À l’abri des regards, ʃrli inspecte le nouveau bras de Jann.
Du bout de l’index, il effleure son revêtement.
Une pacotilleuse est arrivée depuis ce matin. Elle a posé son hamac sur
la terrasse du kub pour les visitants du lakou et, au bas d’un pié-koko,
elle a laissé traîner ses sacs pleins de babioles, kwi et récipients
divers, bocaux de graines et de confitures, ustensiles rares à
fabriquer, piles et petits composants. Les zabitan du lakou savent
qu’elle est prête à marchander lorsqu’on l’entend siffler. Cela veut
dire qu’elle s’est assez reposée de son long trajet. Elle s’appelle
Marie-Alcide.

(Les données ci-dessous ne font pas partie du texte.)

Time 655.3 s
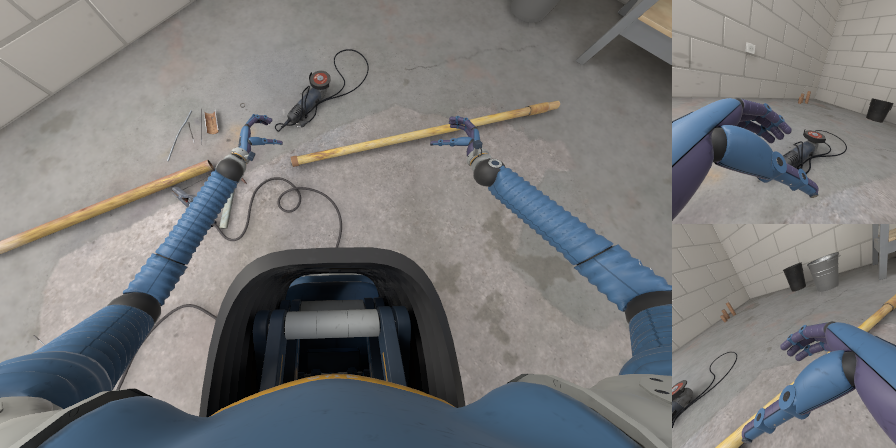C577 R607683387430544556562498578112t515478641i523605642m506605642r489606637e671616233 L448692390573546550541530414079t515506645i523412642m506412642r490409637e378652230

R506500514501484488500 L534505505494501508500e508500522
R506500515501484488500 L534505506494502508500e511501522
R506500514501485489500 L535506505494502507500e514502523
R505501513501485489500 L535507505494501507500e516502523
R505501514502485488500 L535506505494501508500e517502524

Lorsqu’elle reconnaît Jann, elle sourit à pleines dents,
mais wi, mafi, tu tombes bien, viens, viens me voir, j’ai ramené an
bagay spéciale pour toi. Et du fond d’une hotte en cuir ancien, elle
tire un sac en paille tressée, et de celui-ci, un objet de forme longue,
enveloppé dans un chiffon pastel. Zot kryé sa, une prothèse, explique
la pacotilleuse, elle a-té imprimée avec soin, mais j’ai fait tomber mon
sac durant le voyage et une partie de ce doigt s’est détachée. Ça va
pour remplacer ton crochet. comme ça, tu trouveras peut-être le courage
de faire ta première sortie…
Marie-Alcide visse le bras en bioplas sur la tige du coude de la jeune
fille. C’est grâce à ton frère, lui dit la colporteuse, et tout le
plastoc qu’il a réussi à recycler dans son atelier cette année. Et puis
un peu grâce au Lakou des soignantes, il est un peu loin, mais le
déplacement vaut toujours le coup. Comment va le bébé ?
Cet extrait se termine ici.